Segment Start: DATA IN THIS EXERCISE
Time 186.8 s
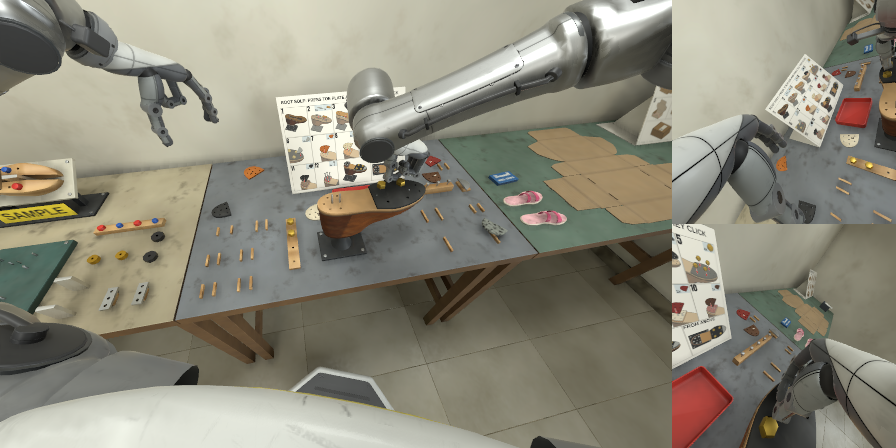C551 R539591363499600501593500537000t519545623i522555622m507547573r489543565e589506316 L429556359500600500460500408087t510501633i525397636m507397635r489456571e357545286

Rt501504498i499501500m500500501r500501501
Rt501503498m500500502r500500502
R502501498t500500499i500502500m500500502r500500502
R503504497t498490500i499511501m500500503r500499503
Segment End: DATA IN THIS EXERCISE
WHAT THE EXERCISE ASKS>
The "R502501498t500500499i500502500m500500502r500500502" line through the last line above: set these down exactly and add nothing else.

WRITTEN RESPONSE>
R502501498t500500499i500502500m500500502r500500502
R503504497t498490500i499511501m500500503r500499503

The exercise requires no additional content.